Peiffer Isabelle, Barbet Romain, Hatzfeld Antoinette, Li Ma-Lin, Hatzfeld Jacques A
Centre National de la Recherche Scientifique, Institut André Lwoff, Villejuif, France.
Methods Mol Biol. 2010;584:97-108. doi: 10.1007/978-1-60761-369-5_5.
We describe in this chapter the development of a xenofree molecularly defined medium, SBX, associated with xenofree matrices, to maintain human embryonic stem cell (hESC) pluripotency as determined by phenotypic, functional and TLDA studies. This simple, inexpensive, and more physiological culture condition has been chosen because (1) it is xenofree and molecularly defined; it is devoid of albumin, which is a carrier of undefined molecules; (2) it maintains pluripotency, but very significantly reduces differentiation gene expression during hESC self-renewal, as compared to the widely used culture conditions tested so far; and (3) it can be further improved by replacing high concentrations of expensive additives by physiological concentrations of new factors. Xenofree molecularly defined media and matrices represent valuable tools for elucidating still unknown functions of numerous embryonic genes using more physiological culture conditions. These genes encode potential new factors controlling hESC self-renewal and pluripotency.
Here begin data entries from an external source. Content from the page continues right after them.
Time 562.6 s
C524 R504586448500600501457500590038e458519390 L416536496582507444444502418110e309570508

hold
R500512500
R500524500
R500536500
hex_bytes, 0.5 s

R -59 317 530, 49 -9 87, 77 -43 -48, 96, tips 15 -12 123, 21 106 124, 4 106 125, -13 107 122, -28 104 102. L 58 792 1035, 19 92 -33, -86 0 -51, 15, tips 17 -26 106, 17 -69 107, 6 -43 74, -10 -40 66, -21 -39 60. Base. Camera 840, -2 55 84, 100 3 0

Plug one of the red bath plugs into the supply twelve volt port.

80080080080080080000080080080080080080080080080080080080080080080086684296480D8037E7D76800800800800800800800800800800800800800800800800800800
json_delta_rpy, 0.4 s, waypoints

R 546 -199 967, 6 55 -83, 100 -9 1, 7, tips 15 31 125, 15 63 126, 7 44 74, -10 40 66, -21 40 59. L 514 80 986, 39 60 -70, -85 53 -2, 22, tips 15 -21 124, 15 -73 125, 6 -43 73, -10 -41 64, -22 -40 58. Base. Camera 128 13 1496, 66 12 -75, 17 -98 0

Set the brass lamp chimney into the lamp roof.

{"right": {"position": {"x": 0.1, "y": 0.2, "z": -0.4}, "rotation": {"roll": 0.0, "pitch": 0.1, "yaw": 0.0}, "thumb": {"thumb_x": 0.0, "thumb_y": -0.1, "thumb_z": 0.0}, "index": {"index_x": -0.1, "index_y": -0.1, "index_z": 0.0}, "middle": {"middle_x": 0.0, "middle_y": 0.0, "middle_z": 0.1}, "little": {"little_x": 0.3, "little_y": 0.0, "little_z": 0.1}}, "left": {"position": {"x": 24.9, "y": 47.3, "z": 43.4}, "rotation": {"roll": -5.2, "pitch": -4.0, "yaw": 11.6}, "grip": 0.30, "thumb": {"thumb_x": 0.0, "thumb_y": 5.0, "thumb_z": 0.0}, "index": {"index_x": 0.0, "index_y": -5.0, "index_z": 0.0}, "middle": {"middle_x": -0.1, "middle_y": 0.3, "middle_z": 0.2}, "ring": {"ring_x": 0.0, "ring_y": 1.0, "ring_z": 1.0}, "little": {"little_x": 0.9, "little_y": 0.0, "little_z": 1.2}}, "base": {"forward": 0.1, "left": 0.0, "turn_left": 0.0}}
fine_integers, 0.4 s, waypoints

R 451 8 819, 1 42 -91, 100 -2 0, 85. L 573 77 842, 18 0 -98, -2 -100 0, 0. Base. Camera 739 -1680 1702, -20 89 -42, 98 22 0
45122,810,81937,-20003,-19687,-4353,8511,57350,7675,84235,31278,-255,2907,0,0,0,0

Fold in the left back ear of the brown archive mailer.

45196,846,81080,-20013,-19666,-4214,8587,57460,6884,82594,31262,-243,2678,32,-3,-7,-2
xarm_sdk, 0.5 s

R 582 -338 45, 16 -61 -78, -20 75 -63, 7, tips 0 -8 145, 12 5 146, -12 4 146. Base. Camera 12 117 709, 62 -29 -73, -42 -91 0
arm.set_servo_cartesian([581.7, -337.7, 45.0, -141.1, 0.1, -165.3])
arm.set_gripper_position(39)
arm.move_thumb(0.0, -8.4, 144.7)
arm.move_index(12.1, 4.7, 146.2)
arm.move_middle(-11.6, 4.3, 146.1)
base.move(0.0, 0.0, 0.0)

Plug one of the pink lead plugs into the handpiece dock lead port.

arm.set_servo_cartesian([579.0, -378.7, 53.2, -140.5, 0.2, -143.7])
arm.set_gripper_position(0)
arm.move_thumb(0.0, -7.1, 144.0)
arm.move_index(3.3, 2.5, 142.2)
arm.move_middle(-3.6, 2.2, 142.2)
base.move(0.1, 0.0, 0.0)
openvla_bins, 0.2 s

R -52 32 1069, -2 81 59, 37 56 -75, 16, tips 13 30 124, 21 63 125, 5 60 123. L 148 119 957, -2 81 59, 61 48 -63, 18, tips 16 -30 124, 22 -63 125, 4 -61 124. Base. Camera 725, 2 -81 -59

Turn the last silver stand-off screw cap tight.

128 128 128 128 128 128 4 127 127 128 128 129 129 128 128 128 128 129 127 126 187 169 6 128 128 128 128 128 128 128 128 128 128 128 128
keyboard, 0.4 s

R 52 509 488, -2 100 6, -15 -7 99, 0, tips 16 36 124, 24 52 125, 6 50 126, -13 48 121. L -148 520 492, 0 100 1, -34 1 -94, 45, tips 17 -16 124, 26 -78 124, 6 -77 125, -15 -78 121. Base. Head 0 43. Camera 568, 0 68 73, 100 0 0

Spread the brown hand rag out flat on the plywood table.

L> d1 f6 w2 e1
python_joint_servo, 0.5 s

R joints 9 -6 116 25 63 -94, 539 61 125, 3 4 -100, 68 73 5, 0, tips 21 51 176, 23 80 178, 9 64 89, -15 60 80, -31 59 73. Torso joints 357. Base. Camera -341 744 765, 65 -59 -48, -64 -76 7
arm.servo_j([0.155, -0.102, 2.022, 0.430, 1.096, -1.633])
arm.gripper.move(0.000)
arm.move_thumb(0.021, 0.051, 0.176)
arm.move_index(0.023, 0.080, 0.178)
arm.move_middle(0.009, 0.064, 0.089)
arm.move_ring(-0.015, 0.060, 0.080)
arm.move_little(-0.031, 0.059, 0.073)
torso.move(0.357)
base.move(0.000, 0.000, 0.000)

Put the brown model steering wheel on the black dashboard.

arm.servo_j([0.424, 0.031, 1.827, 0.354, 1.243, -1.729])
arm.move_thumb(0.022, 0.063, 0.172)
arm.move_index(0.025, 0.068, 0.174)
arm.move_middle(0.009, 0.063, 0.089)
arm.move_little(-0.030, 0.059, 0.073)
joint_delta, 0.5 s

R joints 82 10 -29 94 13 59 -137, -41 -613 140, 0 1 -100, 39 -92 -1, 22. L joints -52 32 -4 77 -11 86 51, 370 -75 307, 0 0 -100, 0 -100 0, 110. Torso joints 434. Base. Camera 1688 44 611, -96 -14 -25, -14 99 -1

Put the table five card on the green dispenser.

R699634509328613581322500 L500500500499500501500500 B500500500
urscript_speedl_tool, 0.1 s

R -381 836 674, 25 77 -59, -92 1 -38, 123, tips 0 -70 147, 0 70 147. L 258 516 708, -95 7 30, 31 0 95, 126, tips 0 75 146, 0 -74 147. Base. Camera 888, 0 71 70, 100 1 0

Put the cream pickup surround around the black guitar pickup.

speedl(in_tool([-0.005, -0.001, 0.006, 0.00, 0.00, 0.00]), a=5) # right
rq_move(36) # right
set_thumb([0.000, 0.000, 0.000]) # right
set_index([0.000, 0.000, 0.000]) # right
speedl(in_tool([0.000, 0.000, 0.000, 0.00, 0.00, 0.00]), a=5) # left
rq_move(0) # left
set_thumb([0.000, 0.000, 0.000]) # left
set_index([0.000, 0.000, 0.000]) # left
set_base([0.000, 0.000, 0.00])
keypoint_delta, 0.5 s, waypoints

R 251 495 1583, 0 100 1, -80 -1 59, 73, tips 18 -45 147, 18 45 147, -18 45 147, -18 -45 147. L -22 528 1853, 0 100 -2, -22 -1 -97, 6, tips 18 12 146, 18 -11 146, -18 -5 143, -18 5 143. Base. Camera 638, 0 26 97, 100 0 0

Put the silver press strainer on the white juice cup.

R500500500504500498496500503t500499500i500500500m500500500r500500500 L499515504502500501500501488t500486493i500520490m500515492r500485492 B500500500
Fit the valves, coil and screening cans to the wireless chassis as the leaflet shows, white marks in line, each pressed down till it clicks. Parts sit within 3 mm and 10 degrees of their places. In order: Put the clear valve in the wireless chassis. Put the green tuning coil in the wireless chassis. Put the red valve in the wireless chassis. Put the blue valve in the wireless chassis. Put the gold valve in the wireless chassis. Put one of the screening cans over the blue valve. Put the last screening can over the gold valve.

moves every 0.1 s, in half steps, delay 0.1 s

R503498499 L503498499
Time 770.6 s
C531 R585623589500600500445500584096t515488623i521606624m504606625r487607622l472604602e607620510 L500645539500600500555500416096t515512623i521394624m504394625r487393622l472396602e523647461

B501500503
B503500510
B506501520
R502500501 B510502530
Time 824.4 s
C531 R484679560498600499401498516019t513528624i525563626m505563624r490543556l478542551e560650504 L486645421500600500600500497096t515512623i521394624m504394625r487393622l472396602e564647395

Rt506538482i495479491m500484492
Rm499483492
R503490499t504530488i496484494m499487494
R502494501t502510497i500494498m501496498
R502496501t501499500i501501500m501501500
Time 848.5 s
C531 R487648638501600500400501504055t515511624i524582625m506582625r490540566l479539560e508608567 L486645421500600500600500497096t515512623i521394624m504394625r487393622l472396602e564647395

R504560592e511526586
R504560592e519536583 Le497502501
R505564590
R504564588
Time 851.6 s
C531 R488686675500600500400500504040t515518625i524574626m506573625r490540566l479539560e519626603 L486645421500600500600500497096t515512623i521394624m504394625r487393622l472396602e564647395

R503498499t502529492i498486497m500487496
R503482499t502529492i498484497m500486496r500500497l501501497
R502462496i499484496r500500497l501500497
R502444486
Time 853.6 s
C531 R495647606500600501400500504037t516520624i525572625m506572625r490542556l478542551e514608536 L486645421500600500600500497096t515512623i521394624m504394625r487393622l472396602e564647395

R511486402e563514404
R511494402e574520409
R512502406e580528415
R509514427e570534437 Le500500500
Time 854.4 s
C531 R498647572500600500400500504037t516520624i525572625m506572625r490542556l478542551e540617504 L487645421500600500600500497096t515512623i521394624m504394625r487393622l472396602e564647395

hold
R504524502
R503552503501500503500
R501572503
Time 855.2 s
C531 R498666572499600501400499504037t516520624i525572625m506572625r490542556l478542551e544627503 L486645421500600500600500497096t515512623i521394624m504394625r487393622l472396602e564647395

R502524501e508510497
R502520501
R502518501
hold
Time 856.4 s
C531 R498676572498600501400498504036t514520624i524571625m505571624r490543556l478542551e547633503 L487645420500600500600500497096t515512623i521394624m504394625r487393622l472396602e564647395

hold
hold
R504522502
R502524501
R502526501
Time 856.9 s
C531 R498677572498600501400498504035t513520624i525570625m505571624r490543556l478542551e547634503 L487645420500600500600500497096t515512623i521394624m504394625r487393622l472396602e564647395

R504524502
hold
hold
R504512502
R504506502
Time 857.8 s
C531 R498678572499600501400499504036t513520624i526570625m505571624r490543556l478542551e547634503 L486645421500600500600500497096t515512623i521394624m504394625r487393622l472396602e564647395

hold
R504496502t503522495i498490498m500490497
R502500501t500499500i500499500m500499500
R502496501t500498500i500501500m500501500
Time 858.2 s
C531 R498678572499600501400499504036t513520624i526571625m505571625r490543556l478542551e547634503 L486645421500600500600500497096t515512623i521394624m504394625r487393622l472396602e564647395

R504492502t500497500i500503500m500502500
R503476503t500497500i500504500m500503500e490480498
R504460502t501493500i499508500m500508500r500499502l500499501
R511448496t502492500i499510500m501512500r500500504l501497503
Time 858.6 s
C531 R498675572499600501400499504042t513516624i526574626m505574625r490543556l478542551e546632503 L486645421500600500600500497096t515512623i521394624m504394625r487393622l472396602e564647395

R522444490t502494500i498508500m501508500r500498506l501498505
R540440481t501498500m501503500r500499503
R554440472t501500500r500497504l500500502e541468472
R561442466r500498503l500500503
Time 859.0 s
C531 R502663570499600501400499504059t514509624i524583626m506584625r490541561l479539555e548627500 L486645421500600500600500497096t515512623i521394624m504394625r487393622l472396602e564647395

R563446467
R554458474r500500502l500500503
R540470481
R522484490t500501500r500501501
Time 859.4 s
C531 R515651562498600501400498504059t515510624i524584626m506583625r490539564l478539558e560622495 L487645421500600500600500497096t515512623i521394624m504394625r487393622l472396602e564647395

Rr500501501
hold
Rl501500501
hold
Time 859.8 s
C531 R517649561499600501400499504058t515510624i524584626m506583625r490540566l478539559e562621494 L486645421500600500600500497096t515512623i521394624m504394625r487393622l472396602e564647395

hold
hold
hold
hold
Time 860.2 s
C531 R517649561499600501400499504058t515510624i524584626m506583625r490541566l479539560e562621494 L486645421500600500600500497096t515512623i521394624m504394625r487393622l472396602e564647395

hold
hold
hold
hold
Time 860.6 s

在本章中,我们描述了一种无动物源的、分子成分明确的培养基SBX的研发情况,该培养基与无动物源基质相关联,用于维持人胚胎干细胞(hESC)的多能性,这是通过表型、功能和TLDA研究确定的。选择这种简单、廉价且更符合生理状态的培养条件是因为:(1)它是无动物源且分子成分明确的;它不含白蛋白,白蛋白是未定义分子的载体;(2)它能维持多能性,但与目前测试的广泛使用的培养条件相比,在hESC自我更新过程中能非常显著地降低分化基因的表达;(3)通过用新因子的生理浓度替代高浓度的昂贵添加剂,它还可以进一步改进。无动物源的、分子成分明确的培养基和基质是利用更符合生理状态的培养条件阐明众多胚胎基因仍未知功能的宝贵工具。这些基因编码控制hESC自我更新和多能性的潜在新因子。